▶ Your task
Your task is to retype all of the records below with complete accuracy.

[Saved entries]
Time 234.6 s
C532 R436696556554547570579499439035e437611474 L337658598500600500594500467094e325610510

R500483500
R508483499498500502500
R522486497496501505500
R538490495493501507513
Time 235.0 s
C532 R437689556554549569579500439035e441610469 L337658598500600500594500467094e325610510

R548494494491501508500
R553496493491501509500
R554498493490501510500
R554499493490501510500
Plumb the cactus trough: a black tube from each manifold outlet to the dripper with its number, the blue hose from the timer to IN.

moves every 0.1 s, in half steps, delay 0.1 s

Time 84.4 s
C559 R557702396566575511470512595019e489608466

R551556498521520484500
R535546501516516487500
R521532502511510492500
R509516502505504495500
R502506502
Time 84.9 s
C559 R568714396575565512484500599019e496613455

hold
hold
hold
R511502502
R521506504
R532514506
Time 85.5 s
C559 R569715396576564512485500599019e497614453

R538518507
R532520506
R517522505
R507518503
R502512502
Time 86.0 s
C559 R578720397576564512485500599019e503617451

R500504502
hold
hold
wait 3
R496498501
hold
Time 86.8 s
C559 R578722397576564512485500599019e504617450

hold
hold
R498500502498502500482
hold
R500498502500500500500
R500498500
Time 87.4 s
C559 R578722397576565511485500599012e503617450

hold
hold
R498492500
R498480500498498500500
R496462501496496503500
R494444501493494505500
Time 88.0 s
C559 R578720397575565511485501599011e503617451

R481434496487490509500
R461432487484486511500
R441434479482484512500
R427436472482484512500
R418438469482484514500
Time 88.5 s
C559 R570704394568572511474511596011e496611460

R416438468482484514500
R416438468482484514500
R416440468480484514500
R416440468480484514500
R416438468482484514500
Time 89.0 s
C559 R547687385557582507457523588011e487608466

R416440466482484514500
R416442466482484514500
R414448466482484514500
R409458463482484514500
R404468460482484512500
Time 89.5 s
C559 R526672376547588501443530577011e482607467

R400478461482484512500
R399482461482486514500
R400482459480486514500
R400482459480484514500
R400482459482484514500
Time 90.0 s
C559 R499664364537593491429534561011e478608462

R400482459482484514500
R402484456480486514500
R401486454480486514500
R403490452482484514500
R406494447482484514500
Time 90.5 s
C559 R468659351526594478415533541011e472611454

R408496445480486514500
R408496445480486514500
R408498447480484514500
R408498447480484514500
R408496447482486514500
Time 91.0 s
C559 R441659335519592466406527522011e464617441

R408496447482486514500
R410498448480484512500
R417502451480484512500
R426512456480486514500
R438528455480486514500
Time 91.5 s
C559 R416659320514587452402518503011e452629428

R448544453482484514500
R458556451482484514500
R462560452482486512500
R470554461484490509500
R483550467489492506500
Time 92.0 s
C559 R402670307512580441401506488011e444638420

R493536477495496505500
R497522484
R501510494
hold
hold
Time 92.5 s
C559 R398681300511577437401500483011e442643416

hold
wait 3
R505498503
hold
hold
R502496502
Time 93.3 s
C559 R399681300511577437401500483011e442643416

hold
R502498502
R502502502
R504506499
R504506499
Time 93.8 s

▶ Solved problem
Time 234.6 s
C532 R436696556554547570579499439035e437611474 L337658598500600500594500467094e325610510

R500483500
R508483499498500502500
R522486497496501505500
R538490495493501507513
Time 235.0 s
C532 R437689556554549569579500439035e441610469 L337658598500600500594500467094e325610510

R548494494491501508500
R553496493491501509500
R554498493490501510500
R554499493490501510500
Plumb the cactus trough: a black tube from each manifold outlet to the dripper with its number, the blue hose from the timer to IN.

moves every 0.1 s, in half steps, delay 0.1 s

Time 84.4 s
C559 R557702396566575511470512595019e489608466

R551556498521520484500
R535546501516516487500
R521532502511510492500
R509516502505504495500
R502506502
Time 84.9 s
C559 R568714396575565512484500599019e496613455

hold
hold
hold
R511502502
R521506504
R532514506
Time 85.5 s
C559 R569715396576564512485500599019e497614453

R538518507
R532520506
R517522505
R507518503
R502512502
Time 86.0 s
C559 R578720397576564512485500599019e503617451

R500504502
hold
hold
wait 3
R496498501
hold
Time 86.8 s
C559 R578722397576564512485500599019e504617450

hold
hold
R498500502498502500482
hold
R500498502500500500500
R500498500
Time 87.4 s
C559 R578722397576565511485500599012e503617450

hold
hold
R498492500
R498480500498498500500
R496462501496496503500
R494444501493494505500
Time 88.0 s
C559 R578720397575565511485501599011e503617451

R481434496487490509500
R461432487484486511500
R441434479482484512500
R427436472482484512500
R418438469482484514500
Time 88.5 s
C559 R570704394568572511474511596011e496611460

R416438468482484514500
R416438468482484514500
R416440468480484514500
R416440468480484514500
R416438468482484514500
Time 89.0 s
C559 R547687385557582507457523588011e487608466

R416440466482484514500
R416442466482484514500
R414448466482484514500
R409458463482484514500
R404468460482484512500
Time 89.5 s
C559 R526672376547588501443530577011e482607467

R400478461482484512500
R399482461482486514500
R400482459480486514500
R400482459480484514500
R400482459482484514500
Time 90.0 s
C559 R499664364537593491429534561011e478608462

R400482459482484514500
R402484456480486514500
R401486454480486514500
R403490452482484514500
R406494447482484514500
Time 90.5 s
C559 R468659351526594478415533541011e472611454

R408496445480486514500
R408496445480486514500
R408498447480484514500
R408498447480484514500
R408496447482486514500
Time 91.0 s
C559 R441659335519592466406527522011e464617441

R408496447482486514500
R410498448480484512500
R417502451480484512500
R426512456480486514500
R438528455480486514500
Time 91.5 s
C559 R416659320514587452402518503011e452629428

R448544453482484514500
R458556451482484514500
R462560452482486512500
R470554461484490509500
R483550467489492506500
Time 92.0 s
C559 R402670307512580441401506488011e444638420

R493536477495496505500
R497522484
R501510494
hold
hold
Time 92.5 s
C559 R398681300511577437401500483011e442643416

hold
wait 3
R505498503
hold
hold
R502496502
Time 93.3 s
C559 R399681300511577437401500483011e442643416

hold
R502498502
R502502502
R504506499
R504506499
Time 93.8 s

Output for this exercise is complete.